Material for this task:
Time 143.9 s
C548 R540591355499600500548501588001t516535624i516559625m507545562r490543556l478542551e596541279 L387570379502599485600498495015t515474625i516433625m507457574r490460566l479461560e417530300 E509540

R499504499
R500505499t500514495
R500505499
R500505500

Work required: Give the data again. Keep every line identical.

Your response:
Time 143.9 s
C548 R540591355499600500548501588001t516535624i516559625m507545562r490543556l478542551e596541279 L387570379502599485600498495015t515474625i516433625m507457574r490460566l479461560e417530300 E509540

R499504499
R500505499t500514495
R500505499
R500505500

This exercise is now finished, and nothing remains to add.